見出し画像

IT系企業の契約(8)

あめにきのオフィスのnoteでは、スタッフが仕事をしてきたうえで気がついたことを、書いていきます。
毎週月曜日に更新する予定です。

IT系企業の契約にまつわる問題点を、いろいろみていきます。

プロジェクト中止(つづき)

では、プロジェクト中止について、裁判例(東京地裁平成19年11月30日)をみてみます。
ユーザである人材派遣会社が開発ベンダで業務システムの開発を委託しました。契約内容は、基本契約と個別契約に分かれています。この個別契約による第1段階の作業を行い、代金も支払われました。
次にベンダは第2段階の作業に入りましたが、途中でユーザが作業の中止を通知しました。理由は、親会社の不承認です。
ベンダはここで、そこまでの作業成果物を提出し、対価を請求しましたが、ユーザは支払いを拒みました。第2段階の作業についての個別契約はまだ結ばれていないという理由です。
特にユーザは、費用についての合意がないとしています。

これにつき裁判所は、第2段階についても発注されるだろうという信頼をベンダ側が持っていたことを認め、ユーザ側はその信頼を裏切って損害を被らせないように配慮する義務を負っていた、としました。
「業務システムの開発」という大きい流れについて、第1段階の作業は個別契約したのだから、次の段階も個別契約するだろうと期待するのはもっともだし、打ち合わせでもそれを期待させているのだから、作業中止についてはベンダ側が責任を負うべきだ、という流れです。
民法上の「信義則」というものです。
特に、ユーザ側が、ベンダの作業開始を知っていて協力的だったことも、裁判所の判断に影響しています。

契約書が交わされていなくても、またプロジェクト中止の可能性を認識していても、それでも契約が成立するという形になります。

その一方で、ベンダが求めた請求対価は全額認められたわけではありません。約1億円の請求に対して7000万円程度の支払いです。やはり発注を正式に求めなかったことがここで考慮されています。

ただ、納期が存在する(繁忙期や年度末までに完成する、など、動かせない納期は多いです)以上、正式発注を待って作業開始となると、制作側も苦しくなることもあります。
まずは契約書に準じるようなもの、例えば内示書を取れるのであれば取っておくとよいでしょう。
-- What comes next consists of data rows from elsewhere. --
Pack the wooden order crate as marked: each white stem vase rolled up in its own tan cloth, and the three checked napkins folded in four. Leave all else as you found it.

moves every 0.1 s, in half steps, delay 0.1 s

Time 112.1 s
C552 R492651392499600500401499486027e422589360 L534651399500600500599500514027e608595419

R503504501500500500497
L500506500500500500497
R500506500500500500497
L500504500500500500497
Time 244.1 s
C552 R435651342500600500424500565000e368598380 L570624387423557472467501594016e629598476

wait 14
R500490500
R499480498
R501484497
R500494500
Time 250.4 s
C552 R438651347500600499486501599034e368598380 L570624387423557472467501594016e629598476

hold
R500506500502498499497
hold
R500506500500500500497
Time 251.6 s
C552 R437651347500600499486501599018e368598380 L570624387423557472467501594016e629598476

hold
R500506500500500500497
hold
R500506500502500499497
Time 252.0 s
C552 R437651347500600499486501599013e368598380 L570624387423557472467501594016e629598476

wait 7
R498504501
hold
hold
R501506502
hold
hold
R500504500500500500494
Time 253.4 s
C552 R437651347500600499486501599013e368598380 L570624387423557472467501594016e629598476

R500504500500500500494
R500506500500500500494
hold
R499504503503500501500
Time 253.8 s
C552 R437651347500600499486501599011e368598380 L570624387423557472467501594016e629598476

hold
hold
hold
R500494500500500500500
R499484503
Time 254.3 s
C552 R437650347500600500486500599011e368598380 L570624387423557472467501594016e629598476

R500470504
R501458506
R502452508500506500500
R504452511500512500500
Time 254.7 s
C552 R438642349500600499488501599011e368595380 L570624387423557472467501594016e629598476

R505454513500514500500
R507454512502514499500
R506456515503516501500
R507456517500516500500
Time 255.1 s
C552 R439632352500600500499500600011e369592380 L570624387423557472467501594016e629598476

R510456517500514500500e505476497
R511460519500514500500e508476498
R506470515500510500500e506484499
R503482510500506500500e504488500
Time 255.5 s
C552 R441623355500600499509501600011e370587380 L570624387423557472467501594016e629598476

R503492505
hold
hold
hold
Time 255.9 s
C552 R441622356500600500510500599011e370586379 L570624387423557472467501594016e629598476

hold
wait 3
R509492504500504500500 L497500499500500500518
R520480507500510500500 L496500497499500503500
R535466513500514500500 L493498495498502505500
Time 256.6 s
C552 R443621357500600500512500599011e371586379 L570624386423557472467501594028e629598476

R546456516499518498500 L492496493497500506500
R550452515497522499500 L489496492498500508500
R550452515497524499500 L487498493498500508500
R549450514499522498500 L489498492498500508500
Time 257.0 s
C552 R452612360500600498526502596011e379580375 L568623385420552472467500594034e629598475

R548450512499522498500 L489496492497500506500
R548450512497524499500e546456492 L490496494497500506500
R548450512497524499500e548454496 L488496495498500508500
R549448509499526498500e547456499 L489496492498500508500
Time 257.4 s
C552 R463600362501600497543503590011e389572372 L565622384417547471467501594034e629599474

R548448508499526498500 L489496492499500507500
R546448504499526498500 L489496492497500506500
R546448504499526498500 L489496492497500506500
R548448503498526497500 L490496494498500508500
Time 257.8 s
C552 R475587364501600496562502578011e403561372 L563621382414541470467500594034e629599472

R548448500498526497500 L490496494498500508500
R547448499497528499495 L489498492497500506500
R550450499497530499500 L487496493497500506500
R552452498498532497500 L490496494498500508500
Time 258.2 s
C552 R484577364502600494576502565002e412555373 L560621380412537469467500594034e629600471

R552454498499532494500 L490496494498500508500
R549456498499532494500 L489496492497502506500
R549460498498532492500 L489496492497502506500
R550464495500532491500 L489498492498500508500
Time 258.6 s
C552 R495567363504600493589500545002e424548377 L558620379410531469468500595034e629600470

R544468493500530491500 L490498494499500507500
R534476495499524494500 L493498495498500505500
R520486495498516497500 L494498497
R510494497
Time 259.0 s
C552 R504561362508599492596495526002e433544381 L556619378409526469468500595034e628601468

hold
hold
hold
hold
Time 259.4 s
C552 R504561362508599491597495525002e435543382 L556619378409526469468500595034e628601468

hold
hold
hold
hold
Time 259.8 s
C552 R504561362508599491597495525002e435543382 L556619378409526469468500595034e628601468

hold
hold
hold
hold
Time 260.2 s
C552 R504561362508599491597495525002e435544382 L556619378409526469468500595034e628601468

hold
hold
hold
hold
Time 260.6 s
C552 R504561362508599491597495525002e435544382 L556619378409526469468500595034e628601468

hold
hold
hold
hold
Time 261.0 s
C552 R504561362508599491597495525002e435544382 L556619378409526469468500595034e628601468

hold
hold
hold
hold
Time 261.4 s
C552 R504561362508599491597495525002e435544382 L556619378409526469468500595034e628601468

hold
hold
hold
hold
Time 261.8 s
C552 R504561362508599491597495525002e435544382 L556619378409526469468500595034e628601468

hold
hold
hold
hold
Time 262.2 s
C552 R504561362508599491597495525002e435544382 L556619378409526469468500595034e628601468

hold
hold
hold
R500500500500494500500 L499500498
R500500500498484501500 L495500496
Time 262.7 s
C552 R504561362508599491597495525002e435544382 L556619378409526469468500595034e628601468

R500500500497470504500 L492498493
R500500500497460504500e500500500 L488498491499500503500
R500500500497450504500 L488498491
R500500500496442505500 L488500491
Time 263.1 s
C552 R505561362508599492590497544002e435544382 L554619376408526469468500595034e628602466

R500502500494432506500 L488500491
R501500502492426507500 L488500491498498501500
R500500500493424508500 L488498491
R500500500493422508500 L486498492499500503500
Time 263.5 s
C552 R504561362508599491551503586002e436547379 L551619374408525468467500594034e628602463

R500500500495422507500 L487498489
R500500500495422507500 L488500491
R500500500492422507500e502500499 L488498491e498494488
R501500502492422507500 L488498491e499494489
正式な書面でなくても、メール文面でもいいです。それによって先方の意思決定を促す効果もあります。

また今回の裁判例は、多段階契約の重要性もわかる事案です。
もしこれが一括契約であれば、各段階の区分が契約上は明確ではない以上、「第2段階への期待」が認められなかった可能性がありますし、そもそも第1段階の作業代金も受け取れない可能性があったわけです。

次回に続きます。

*個人事業主や法人成り会社あたりの規模の経営者の方は、労務・広告・法務・経理、さまざまなサポートについて迷うこともあると思います。
ぜひ、「あめにきのオフィス」にご相談ください。(このnoteを書く最大の目的は、もちろん広告です。)

この記事が気に入ったらサポートをしてみませんか?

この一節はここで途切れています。